Betweenness Centrality in al-Muhajiroun
The moral of the fielding error, Zubaida, and al-Muhajiroun stories is not that these statistics have no value, but that it is necessary to make a conscious effort to determine if a particular way of thinking or method actually works. While it might be difficult to evaluate some of these practices it is entirely possible with additional effort.
Looking to the outside for innovation
If the Moneyball revolution had an ideological father it would certainly be Bill James. It was his mistrust of experienced judgment and concern with the traditional baseball statistics, such as the fielding error, that led the A’s management to storm the Bastille of professional baseball. Yet, James was an ‘outsider’ in the purest sense of the word—he penned his first tract on baseball analysis while working as a night watchman at a bean factory.
Beginning with his self-published books in the 1970s, his popularity grew a cult-following among computer and stats nerds, but even as his circle grew larger and larger, his message landed on deaf ears of the men who ran professional baseball.

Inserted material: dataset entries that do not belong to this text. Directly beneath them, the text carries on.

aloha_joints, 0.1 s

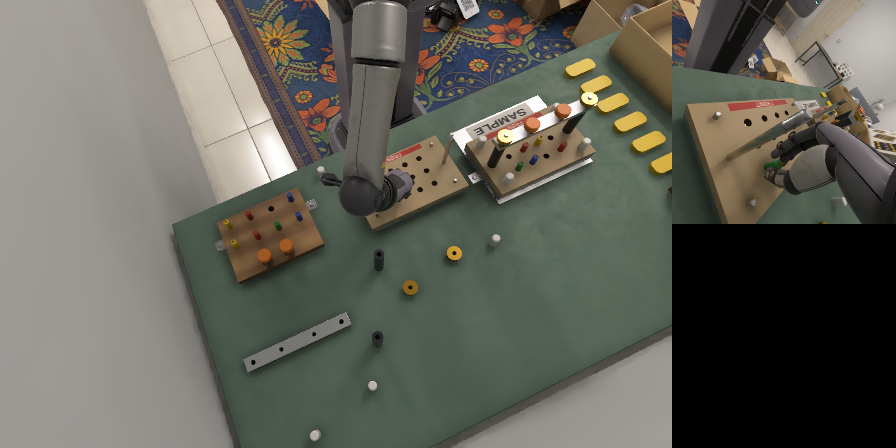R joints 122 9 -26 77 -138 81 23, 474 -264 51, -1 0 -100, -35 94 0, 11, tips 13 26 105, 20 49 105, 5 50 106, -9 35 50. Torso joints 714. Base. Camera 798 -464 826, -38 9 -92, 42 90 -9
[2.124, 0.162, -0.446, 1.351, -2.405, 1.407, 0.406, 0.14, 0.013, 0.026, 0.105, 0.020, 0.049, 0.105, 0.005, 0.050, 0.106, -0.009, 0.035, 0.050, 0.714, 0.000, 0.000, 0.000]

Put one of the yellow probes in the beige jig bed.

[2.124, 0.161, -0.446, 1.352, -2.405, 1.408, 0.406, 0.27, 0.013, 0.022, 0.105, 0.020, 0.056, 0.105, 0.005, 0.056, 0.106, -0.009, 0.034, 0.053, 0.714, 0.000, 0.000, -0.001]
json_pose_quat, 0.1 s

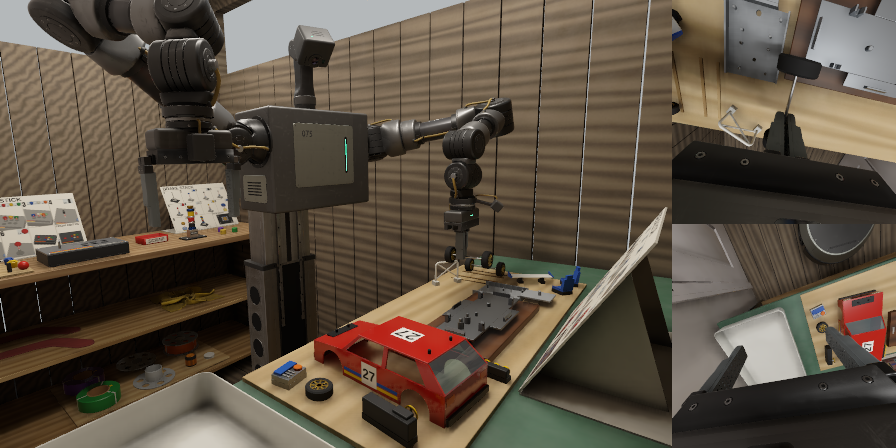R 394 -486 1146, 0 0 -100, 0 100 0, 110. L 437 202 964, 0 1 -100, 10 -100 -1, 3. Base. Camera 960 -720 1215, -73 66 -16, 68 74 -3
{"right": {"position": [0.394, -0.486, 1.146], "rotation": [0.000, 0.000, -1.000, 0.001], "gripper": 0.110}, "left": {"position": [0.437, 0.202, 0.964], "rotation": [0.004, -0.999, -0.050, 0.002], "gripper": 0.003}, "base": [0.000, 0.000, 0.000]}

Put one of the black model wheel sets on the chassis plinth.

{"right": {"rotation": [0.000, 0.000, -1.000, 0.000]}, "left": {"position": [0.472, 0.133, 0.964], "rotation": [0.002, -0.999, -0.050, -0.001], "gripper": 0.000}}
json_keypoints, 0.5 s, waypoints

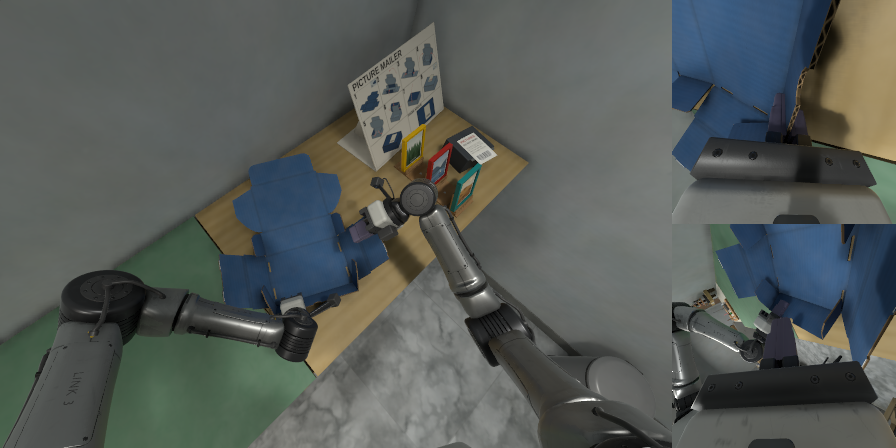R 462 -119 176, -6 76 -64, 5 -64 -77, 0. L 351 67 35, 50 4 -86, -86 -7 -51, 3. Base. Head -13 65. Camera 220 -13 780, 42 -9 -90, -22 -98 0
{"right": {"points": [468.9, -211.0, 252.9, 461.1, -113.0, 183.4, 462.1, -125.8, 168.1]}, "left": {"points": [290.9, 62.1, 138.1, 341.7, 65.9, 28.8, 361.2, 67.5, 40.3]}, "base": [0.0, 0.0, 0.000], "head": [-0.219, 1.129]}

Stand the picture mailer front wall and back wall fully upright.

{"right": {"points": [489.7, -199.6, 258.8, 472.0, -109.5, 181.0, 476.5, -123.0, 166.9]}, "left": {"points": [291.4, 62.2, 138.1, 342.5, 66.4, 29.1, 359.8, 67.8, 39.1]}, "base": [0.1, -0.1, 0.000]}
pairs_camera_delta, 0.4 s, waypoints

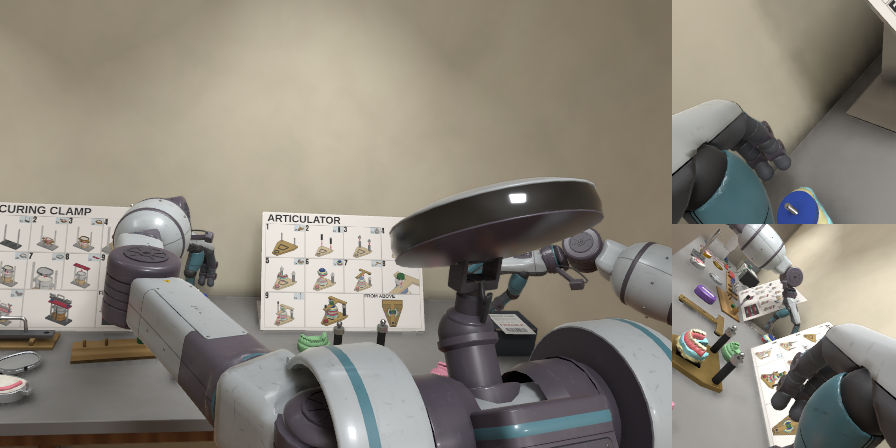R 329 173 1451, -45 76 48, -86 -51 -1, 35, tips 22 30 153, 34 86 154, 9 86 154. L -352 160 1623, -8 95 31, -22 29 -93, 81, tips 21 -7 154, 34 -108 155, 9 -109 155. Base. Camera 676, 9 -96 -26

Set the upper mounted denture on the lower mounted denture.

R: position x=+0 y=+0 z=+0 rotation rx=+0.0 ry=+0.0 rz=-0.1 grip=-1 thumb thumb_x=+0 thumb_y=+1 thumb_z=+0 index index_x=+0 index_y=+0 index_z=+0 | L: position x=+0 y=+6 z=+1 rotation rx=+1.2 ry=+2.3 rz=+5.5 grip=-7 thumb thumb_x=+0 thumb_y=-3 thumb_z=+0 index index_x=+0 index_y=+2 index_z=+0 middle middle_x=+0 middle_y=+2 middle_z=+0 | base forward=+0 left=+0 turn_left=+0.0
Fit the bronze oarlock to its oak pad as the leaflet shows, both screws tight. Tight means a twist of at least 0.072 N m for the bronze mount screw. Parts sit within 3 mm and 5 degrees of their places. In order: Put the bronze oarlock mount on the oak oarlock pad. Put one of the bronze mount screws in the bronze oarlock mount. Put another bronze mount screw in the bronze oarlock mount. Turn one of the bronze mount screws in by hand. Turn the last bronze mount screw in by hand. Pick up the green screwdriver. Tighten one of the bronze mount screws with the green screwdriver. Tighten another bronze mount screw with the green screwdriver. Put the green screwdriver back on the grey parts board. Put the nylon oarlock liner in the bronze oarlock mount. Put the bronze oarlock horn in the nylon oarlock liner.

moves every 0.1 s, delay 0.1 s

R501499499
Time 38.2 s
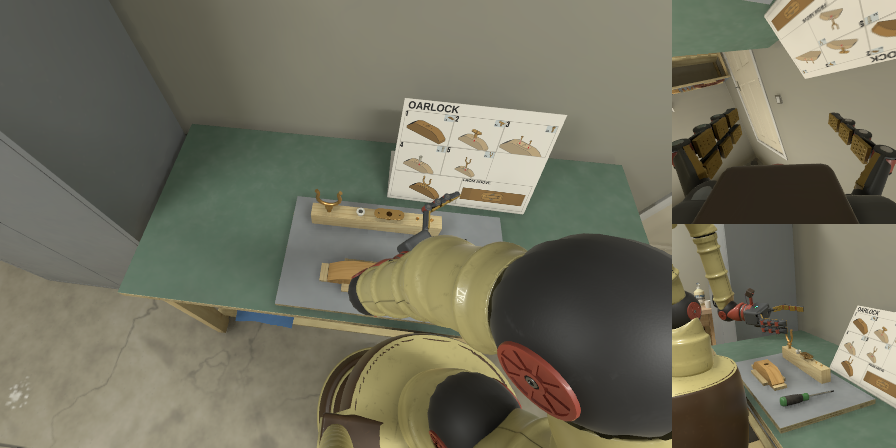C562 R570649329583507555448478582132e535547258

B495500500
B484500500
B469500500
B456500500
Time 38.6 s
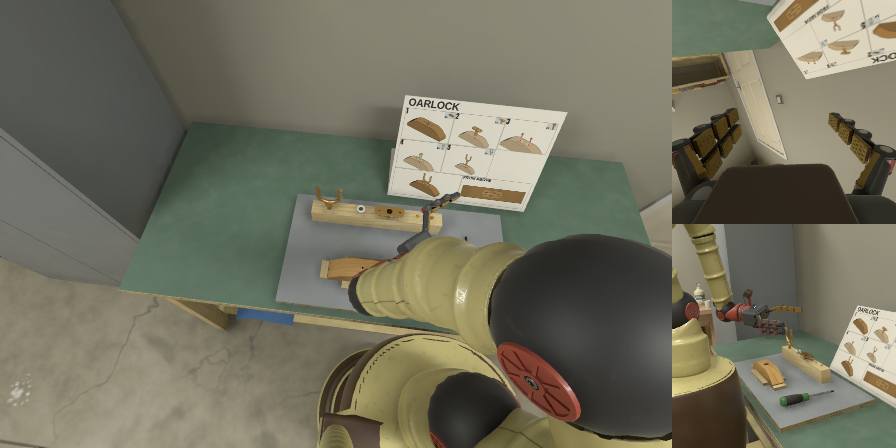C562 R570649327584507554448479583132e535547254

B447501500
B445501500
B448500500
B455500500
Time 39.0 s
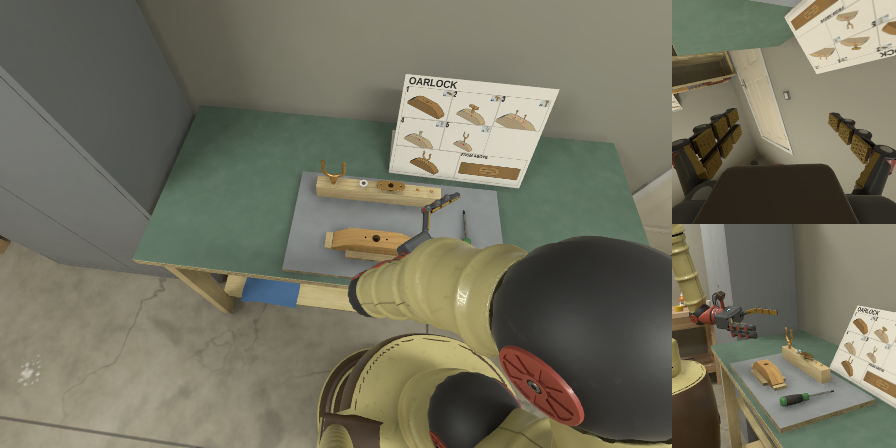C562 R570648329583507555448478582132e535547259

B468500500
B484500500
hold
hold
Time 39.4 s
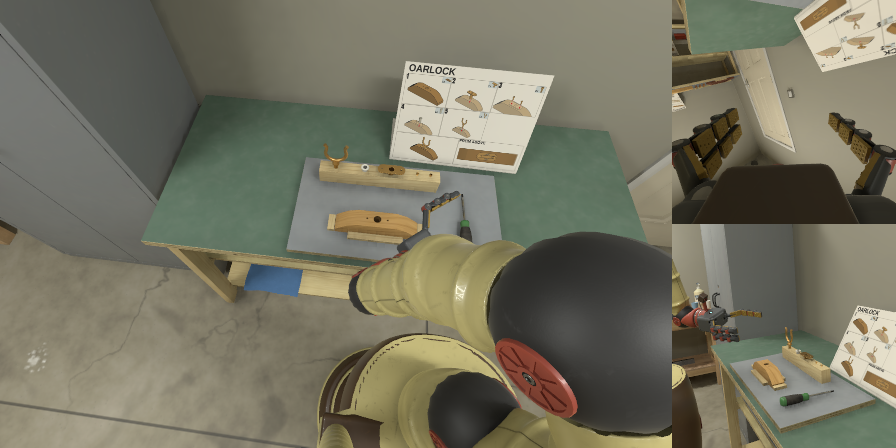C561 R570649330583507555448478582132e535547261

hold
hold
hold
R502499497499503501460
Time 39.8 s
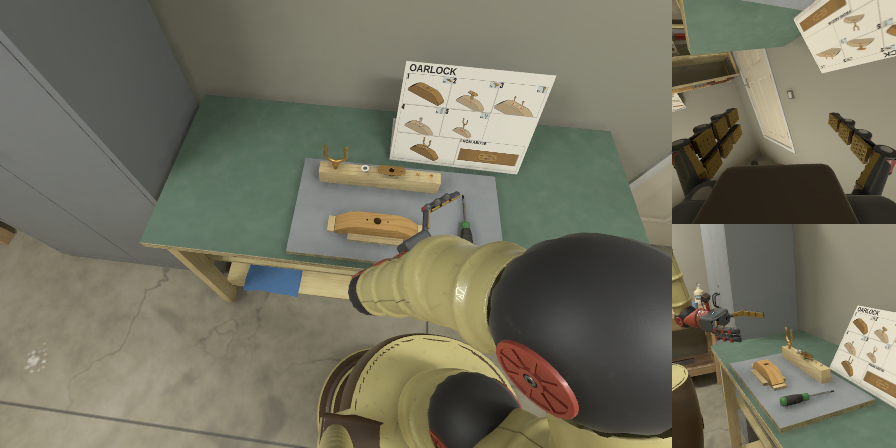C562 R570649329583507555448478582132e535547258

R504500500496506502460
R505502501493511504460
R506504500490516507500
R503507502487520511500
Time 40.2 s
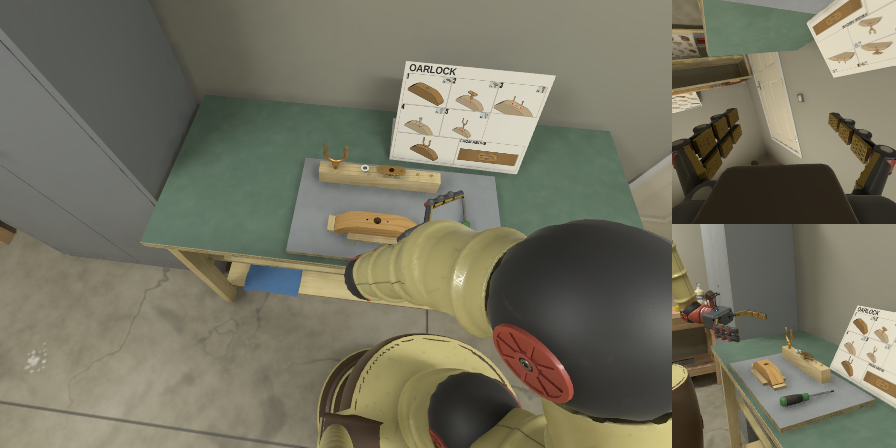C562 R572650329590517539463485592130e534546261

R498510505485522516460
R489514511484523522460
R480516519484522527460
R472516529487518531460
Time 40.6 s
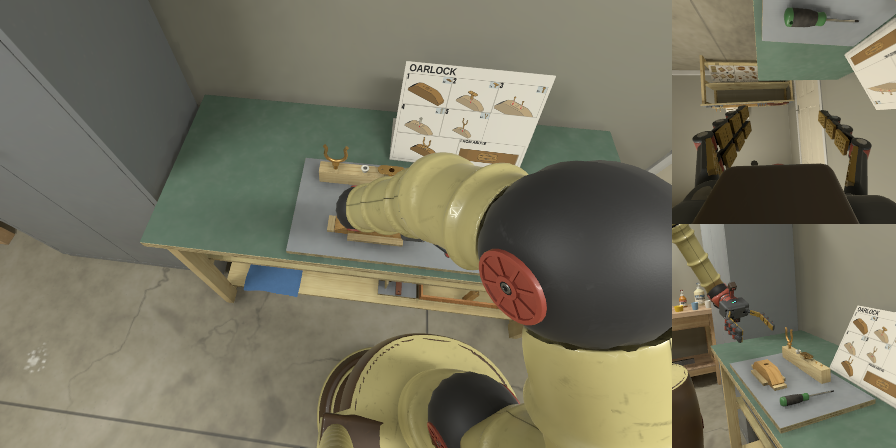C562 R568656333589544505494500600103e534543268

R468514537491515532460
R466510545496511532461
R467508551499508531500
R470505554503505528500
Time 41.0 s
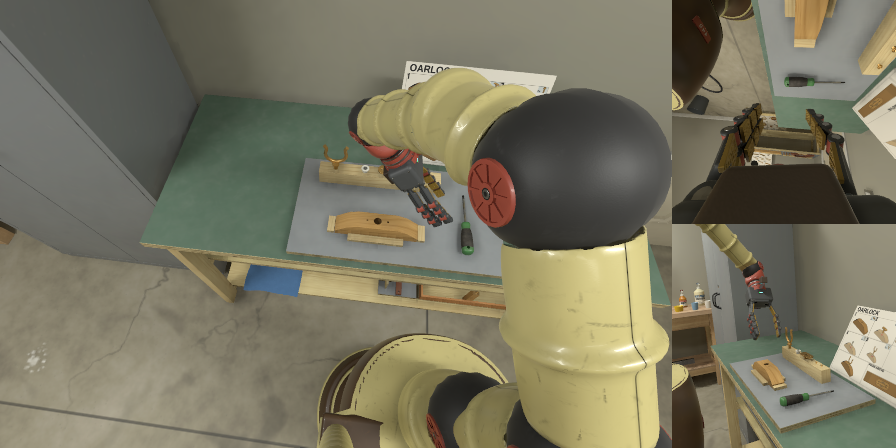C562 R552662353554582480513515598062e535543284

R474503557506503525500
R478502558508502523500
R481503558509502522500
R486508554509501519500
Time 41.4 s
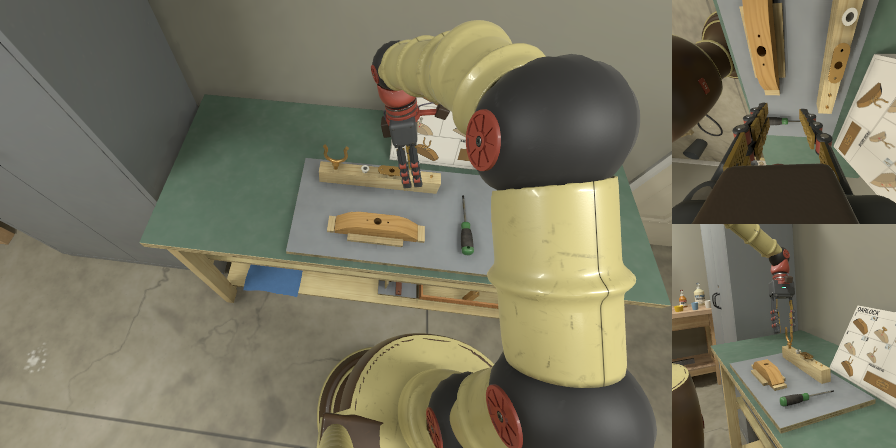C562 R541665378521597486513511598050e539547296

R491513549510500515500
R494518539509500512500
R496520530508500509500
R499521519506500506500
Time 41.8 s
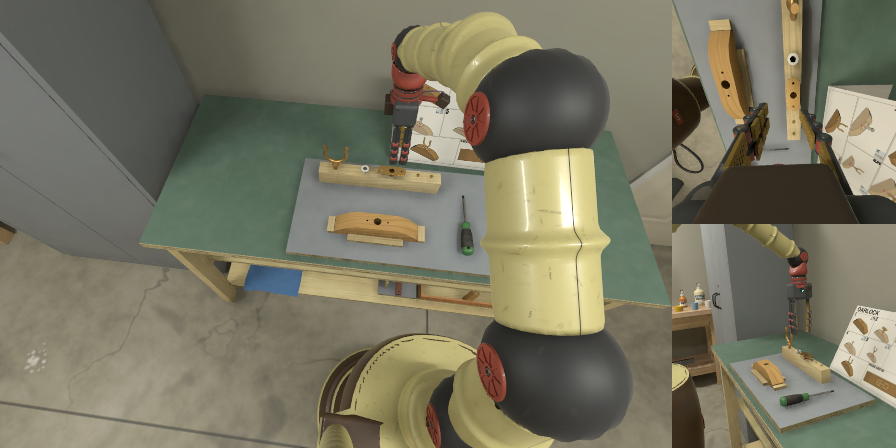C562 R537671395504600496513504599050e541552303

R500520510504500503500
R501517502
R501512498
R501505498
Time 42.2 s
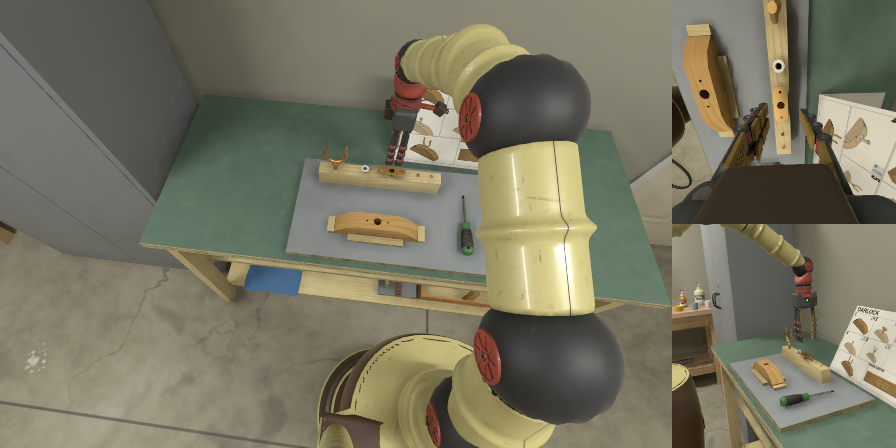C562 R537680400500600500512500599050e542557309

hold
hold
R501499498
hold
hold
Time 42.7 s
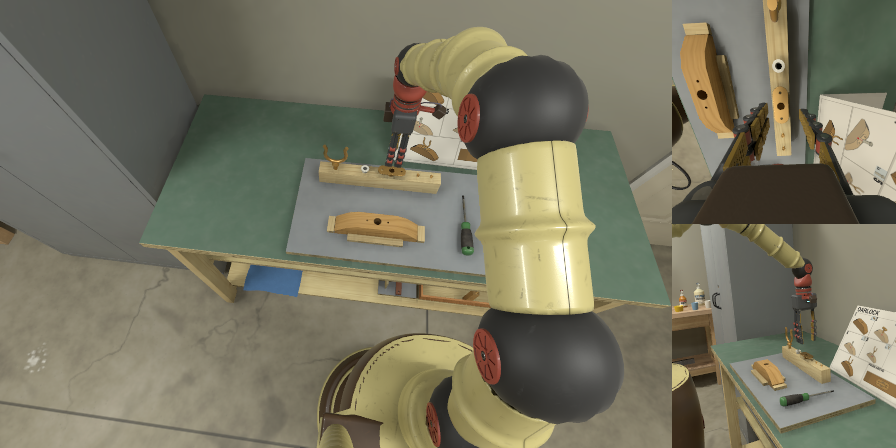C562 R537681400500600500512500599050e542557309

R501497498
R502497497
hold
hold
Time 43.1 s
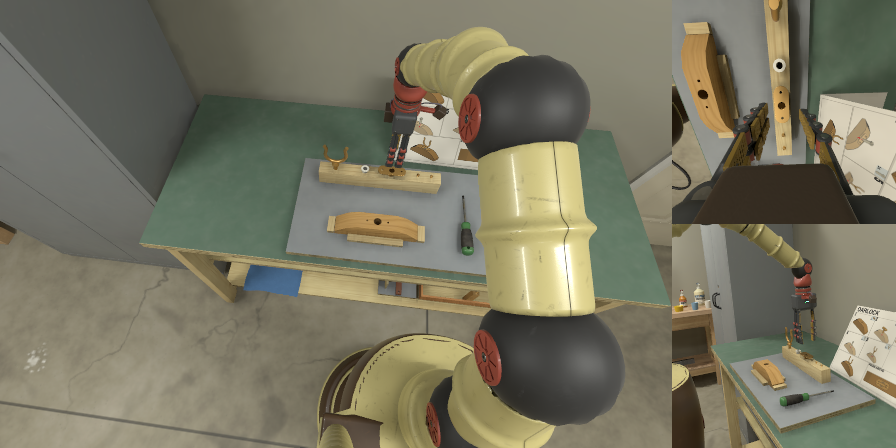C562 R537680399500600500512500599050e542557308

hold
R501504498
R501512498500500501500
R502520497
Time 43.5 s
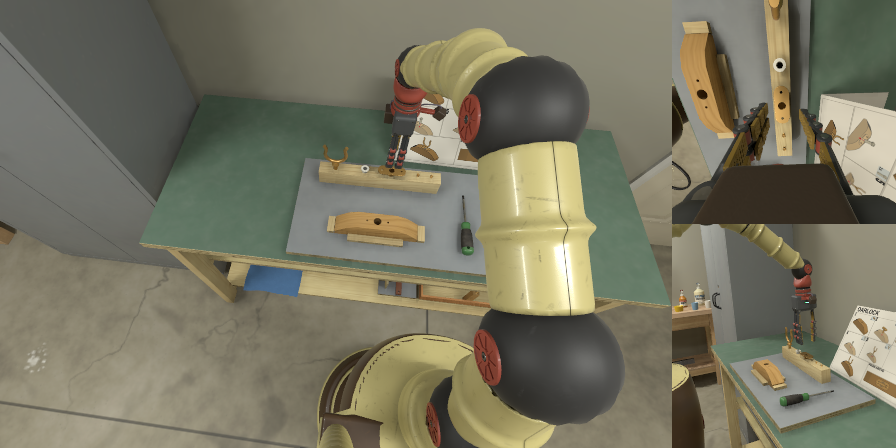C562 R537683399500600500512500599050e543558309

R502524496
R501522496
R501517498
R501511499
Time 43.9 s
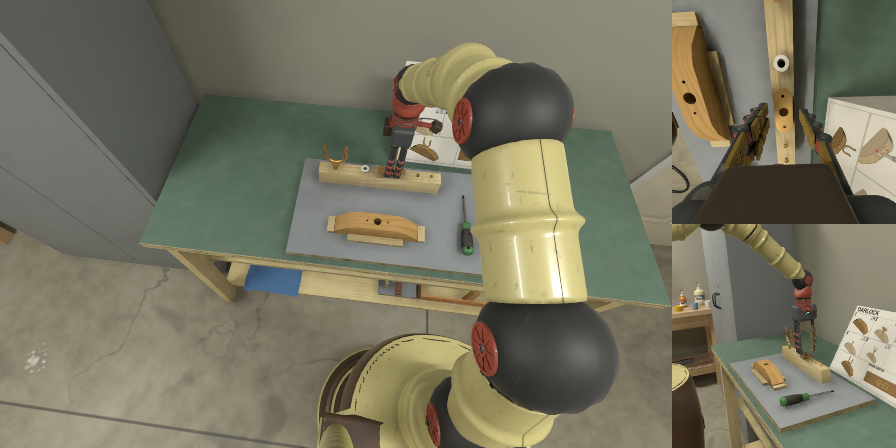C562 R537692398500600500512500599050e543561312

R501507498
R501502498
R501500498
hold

This all changed once the A’s front office brought James’ ideas into practice, drawing the ire of the traditional ‘baseball men.’ Still, even with strong resistance, the A’s were able to inaugurate the Moneyball revolution with a combination of outsider innovation and insider know-how.
Bill James on the cover of a 1981 issue of Sports Illustrated
In intelligence analysis there is a similar dynamic underway as many post 9/11 programs have opened up numerous channels for new ideas, such as the Intelligence Advanced Research Projects Activity’s (IARPA) grants and the Centers of Academic Excellence program. In short, it would seem inroads are being made to bring in more outsiders.
Still, there are still few places and opportunities for those interested in implementing the core message of Moneyball in intelligence analysis. For my own part I am trying to validate some of the structured analytic techniques promoted after 9/11, but I’ve faced an endless set of institutional and cultural barriers. This stems from the fact that as a young intelligence studies researcher, I am caught between a rock and hard place; my research subject is unfamiliar to an academic audience and some practitioners are distrustful of applied social science research.
It would seem we need not just an institutional shift but also a cultural shift to bring in new ideas. In the beginning, there will certainly always be resistance, but if the objective is to improve the profession, considering the limitations of experience and questioning ‘what works’—the lessons of Moneyball—can take us a long way.